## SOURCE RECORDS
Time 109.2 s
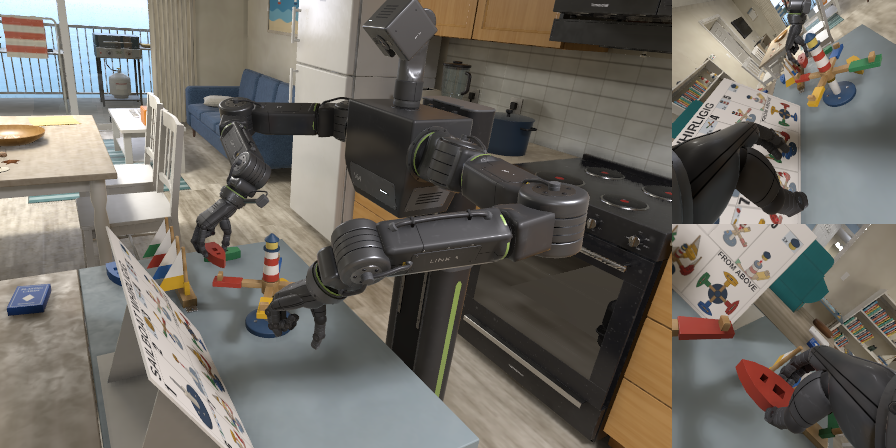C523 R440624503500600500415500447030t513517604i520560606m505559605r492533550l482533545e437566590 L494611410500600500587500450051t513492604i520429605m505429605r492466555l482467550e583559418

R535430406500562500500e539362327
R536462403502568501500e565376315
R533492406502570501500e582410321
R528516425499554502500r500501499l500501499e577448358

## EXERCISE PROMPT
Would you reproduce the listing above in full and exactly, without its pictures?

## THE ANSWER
Time 109.2 s
C523 R440624503500600500415500447030t513517604i520560606m505559605r492533550l482533545e437566590 L494611410500600500587500450051t513492604i520429605m505429605r492466555l482467550e583559418

R535430406500562500500e539362327
R536462403502568501500e565376315
R533492406502570501500e582410321
R528516425499554502500r500501499l500501499e577448358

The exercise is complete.